An overview of the drivers of change in specialty pharmacy


As specialty medications consume a greater share of overall drug spending, it’s important to note the larger trends underlying this dynamic and how OptumRx is meeting this challenge. Accordingly, we have identified five primary drivers of change in the specialty marketplace:

1. Biosimilars (or lack thereof)

Complex biologically engineered drugs (“biologics”) are among the most expensive drugs on the market. While they are relatively recent, some have been on the market long enough to have outlived the usual period of market exclusivity.

With ordinary “small molecule” drugs, this is when we expect to see the entrance of generic versions – often at a far lower cost. But for biologics, the situation is more complicated, and more challenging. Instead of generics, biologic replacements are called ‘biosimilar’ drugs. Although similarities exist, biosimilars face several unique challenges that have combined to limit their usage in the U.S.

Generics drugs are exact copies of the small molecule innovator brand drugs that have lost patent exclusivity. These products are easily produced via chemical synthesis in the lab. In contrast, biologic drugs are much larger molecules developed via much more complex modifications of live microorganisms in the human body, and thus exact chemical synthesis and replication is not possible. In addition to the manufacturing challenges of making a product as identical as possible to the reference biologic drug, biosimilars also face a different approval process. Thus, while there are more than 200 biologic drugs approved by the FDA, only 23 biosimilars have been FDA approved.1

This means that, not only are there rarely biosimilars to compete with the branded biologics, there are almost never enough biosimilars to compete with each other in the same category. This lack of competition between biosimilars will impact the overall comparative economics of the biosimilar versus innovator brand.

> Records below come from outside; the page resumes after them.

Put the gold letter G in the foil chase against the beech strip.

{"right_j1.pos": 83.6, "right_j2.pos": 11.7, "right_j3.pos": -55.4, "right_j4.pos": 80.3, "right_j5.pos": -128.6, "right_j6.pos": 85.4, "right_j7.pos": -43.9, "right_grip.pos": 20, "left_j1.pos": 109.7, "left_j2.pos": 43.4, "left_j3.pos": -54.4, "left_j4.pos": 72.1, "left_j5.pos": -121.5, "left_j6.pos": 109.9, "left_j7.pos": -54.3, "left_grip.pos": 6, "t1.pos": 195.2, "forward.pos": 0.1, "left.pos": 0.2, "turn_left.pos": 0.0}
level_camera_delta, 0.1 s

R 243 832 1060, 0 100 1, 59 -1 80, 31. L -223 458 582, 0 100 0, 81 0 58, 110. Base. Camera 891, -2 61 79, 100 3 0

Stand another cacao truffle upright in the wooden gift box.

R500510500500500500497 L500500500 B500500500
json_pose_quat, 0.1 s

We know that when multiple generic manufacturers compete in the non-biologic space to replicate a single traditional drug, those generics can cost up to 85% less than the brand-name drug. However, when there is only a single biosimilar competing against a branded biologic the price savings currently hovers around just 15%.2

“Everybody expects a generic to be at a lower cost —a significantly lower cost— than what the branded drug is,” says OptumRx senior vice president of specialty pharmacy, Michael Zeglinski. “With biosimilars, we are not seeing that.”

The lack of biosimilars is linked to these price discrepancies by a thicket of legal challenges and patents that biosimilar makers face. For example, the makers of Humira® used legal settlements to delay the introduction of biosimilars until 2023.3

The result of this kind of legal maneuvering is that of the 23 biosimilars currently approved, only 9 are now available for sale. Even after a biosimilar makes it to market, they face other hurdles including the fact that by law a pharmacist cannot simply substitute a biosimilar when a prescription is written for a branded innovator product.

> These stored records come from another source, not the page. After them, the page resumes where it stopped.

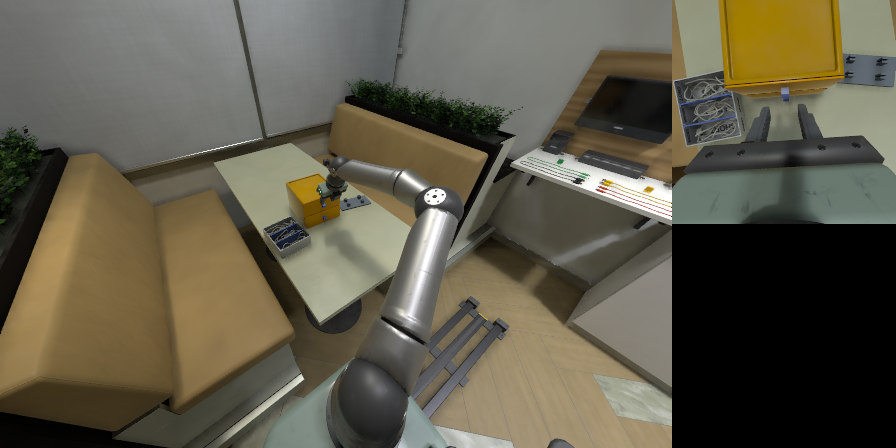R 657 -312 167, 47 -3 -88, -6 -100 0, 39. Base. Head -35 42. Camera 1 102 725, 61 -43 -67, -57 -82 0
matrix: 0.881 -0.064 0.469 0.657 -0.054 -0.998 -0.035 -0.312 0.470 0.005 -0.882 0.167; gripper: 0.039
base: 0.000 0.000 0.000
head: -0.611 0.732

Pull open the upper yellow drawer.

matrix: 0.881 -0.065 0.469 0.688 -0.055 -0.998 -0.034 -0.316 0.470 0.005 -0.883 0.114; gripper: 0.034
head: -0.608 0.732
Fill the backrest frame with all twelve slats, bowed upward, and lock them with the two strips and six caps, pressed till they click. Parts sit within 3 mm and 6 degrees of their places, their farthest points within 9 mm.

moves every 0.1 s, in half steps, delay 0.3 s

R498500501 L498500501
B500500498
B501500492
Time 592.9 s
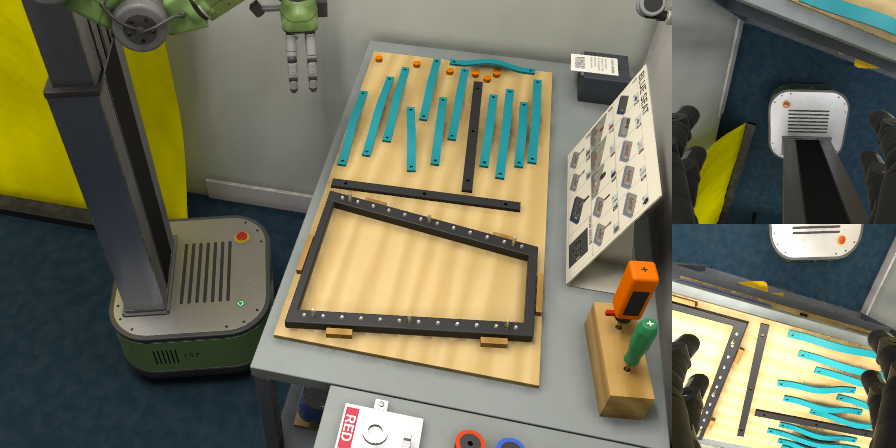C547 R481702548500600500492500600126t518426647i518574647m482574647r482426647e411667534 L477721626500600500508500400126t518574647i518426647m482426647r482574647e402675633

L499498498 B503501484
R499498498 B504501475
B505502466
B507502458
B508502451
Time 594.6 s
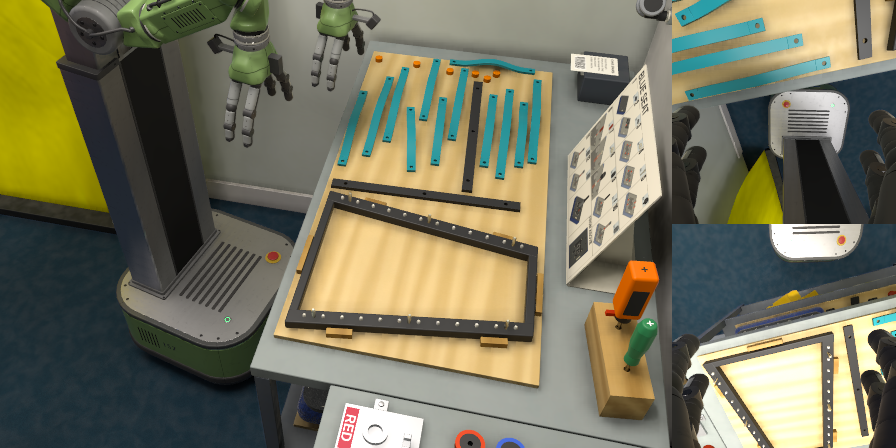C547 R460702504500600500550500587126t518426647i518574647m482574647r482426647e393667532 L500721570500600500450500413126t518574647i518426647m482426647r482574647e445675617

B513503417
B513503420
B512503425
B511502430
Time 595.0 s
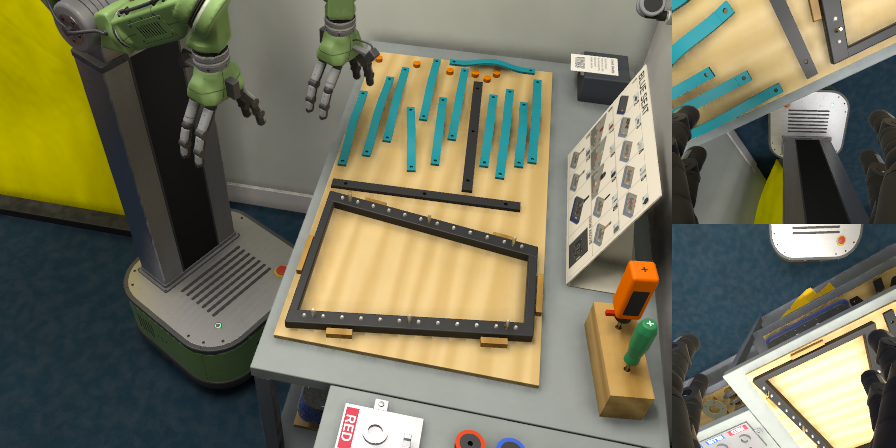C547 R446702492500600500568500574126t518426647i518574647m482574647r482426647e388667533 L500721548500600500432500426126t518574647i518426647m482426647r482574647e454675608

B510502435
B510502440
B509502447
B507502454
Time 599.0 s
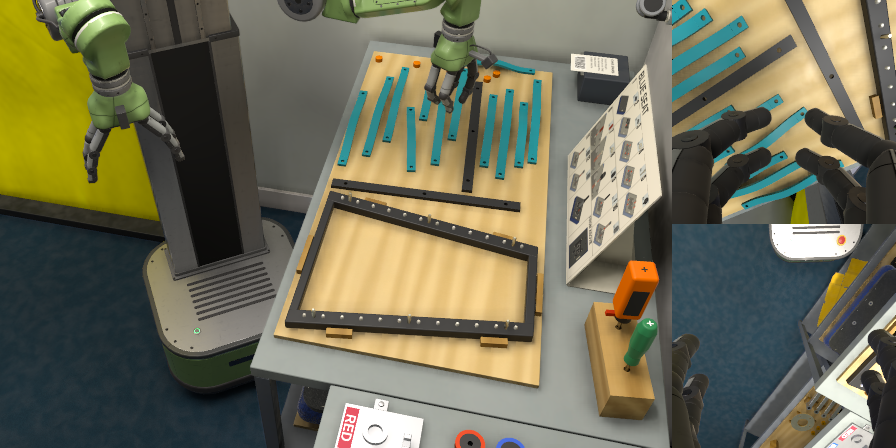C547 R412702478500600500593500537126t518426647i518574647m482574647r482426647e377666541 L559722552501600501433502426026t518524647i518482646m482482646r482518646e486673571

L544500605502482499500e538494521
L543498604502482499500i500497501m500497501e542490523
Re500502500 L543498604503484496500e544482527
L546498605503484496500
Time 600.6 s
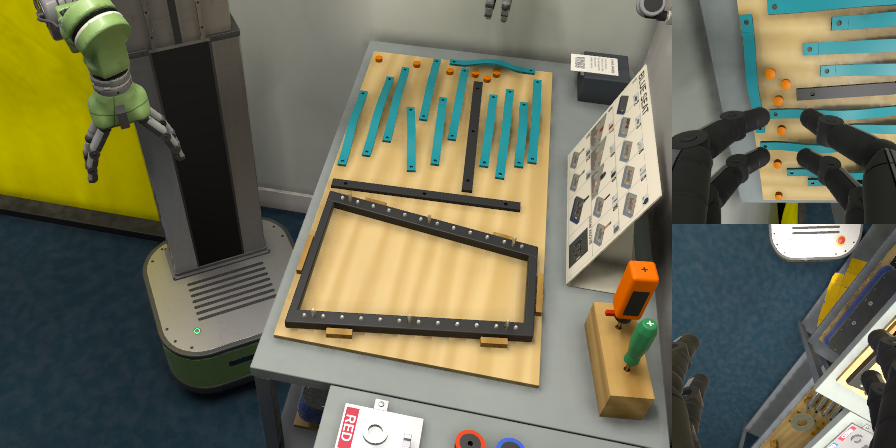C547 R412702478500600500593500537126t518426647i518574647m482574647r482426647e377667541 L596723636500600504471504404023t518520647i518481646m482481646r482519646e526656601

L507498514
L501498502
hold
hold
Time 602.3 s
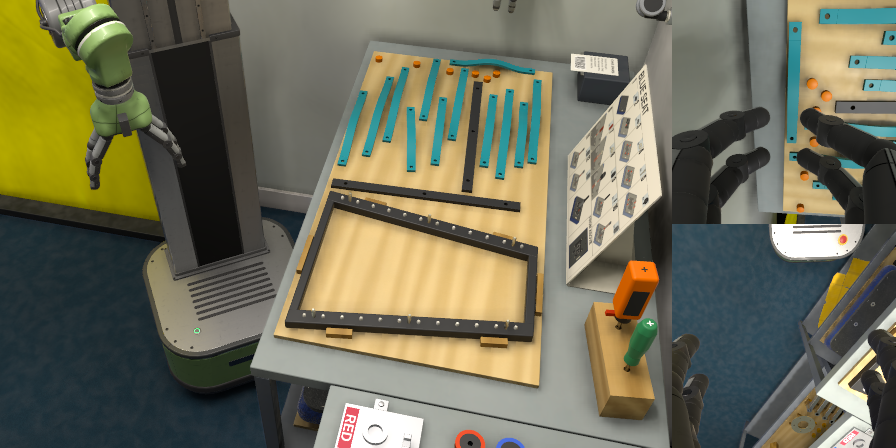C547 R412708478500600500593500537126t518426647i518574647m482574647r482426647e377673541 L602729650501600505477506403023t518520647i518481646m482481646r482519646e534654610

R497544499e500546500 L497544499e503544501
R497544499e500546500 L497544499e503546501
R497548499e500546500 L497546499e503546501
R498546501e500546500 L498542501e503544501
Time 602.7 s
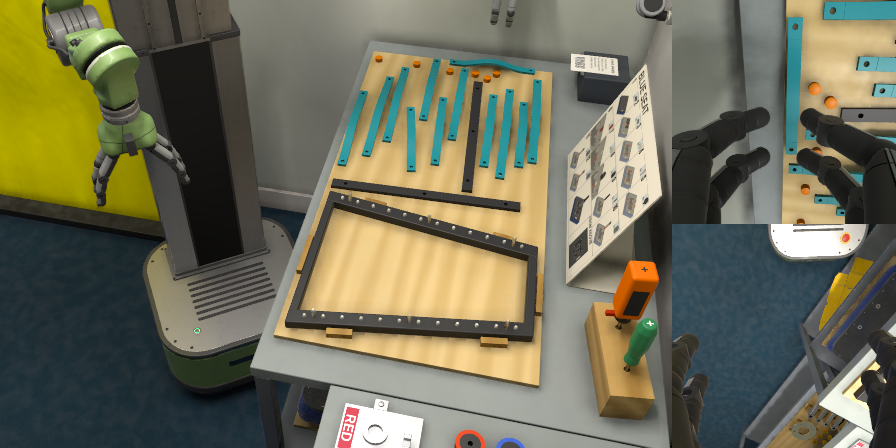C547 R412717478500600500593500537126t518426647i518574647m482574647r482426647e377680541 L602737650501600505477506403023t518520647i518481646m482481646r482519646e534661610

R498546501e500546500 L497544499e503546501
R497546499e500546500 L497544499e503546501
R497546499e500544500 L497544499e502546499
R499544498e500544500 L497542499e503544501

Yet, there are signs that biosimilars are beginning to gain a foothold in the market. Key examples include two biosimilars recently launched for the popular cancer drugs, Avastin® and Herceptin®.4

2. More drugs for rare diseases

New treatments aimed at rare diseases (also known as ‘orphan drugs’) are also emerging at a pace much faster than most other drugs. While these treatments represent new and potentially life-altering options for the people who use them, they can be extremely expensive.

In addition to orphan drugs, which are aimed at diseases or conditions affecting fewer than 200,000 people in U.S., there are now “ultra-orphan” drugs, which are intended for an even smaller numbers of people. On average the costs for orphan drug products is ~$150,000 per patient per year.5

Looking ahead, drugs for rare diseases now constitute a growing part of the pipeline and are expected to account for 22% of all prescriptions drug sales by 2024.

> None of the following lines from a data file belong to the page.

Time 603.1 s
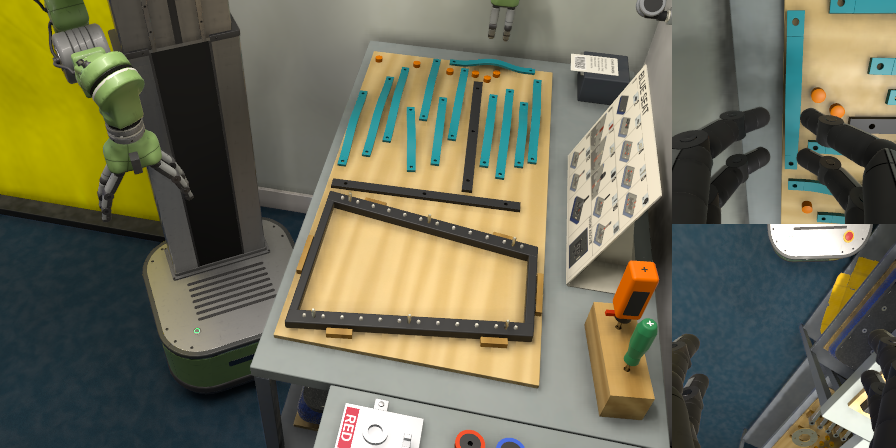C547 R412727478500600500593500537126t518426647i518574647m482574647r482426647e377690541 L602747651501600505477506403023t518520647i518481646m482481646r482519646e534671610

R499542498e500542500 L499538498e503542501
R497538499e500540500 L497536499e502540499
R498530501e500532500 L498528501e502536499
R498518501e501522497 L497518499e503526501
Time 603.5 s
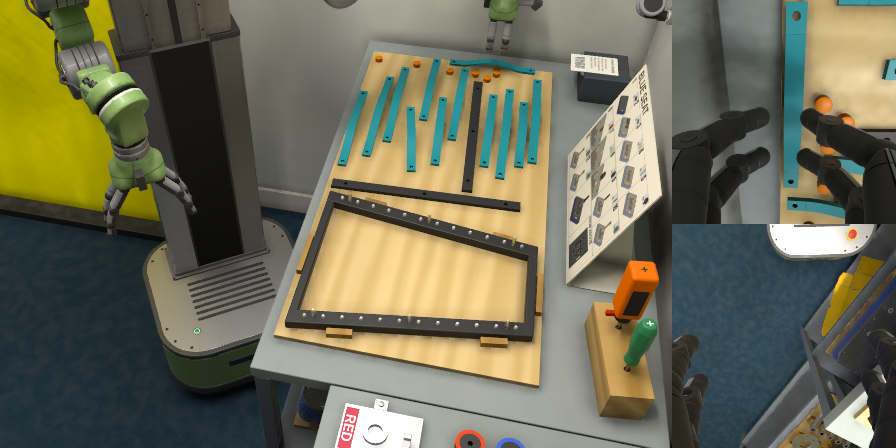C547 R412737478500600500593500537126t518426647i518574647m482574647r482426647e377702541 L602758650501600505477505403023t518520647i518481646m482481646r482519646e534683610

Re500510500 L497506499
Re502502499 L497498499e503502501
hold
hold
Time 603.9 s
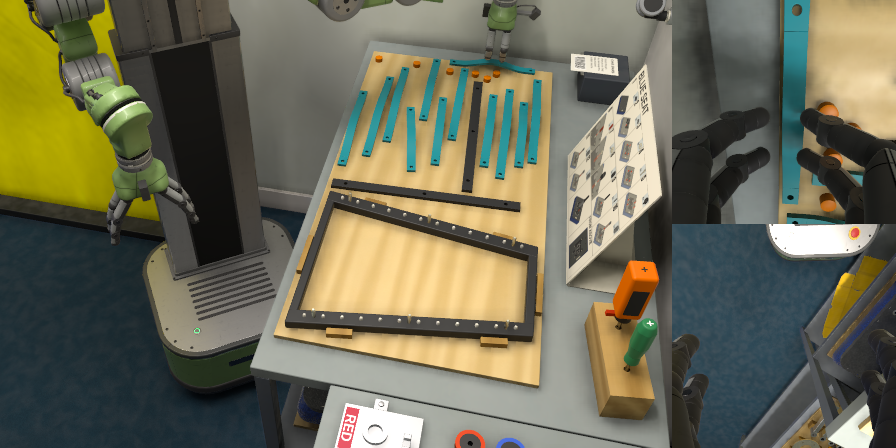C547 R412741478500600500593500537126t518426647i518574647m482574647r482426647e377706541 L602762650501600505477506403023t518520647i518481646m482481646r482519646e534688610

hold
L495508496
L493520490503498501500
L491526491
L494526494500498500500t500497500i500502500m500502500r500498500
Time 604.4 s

One rare disease that makes an outsized impact on specialty pharmacy is hemophilia. Patients with hemophilia have long relied on concentrated blood clotting factors to help control the bleeding episodes associated with the disease.

Recently, a new drug which works differently than other hemophilia medications came to market. The drug, Hemlibra,® can be used to prevent bleeds before they happen. As the accompanying video attests, these advances can have a profound impact on the lives of hemophilia patients and their loved ones.

3. Gene therapies

Another recently emerging driver of change in specialty pharmacy is the availability of gene therapies. Gene therapies change either DNA or RNA molecules – essentially the code readers for our genes. These changes alter gene function in order to address the genetic causes of a disease.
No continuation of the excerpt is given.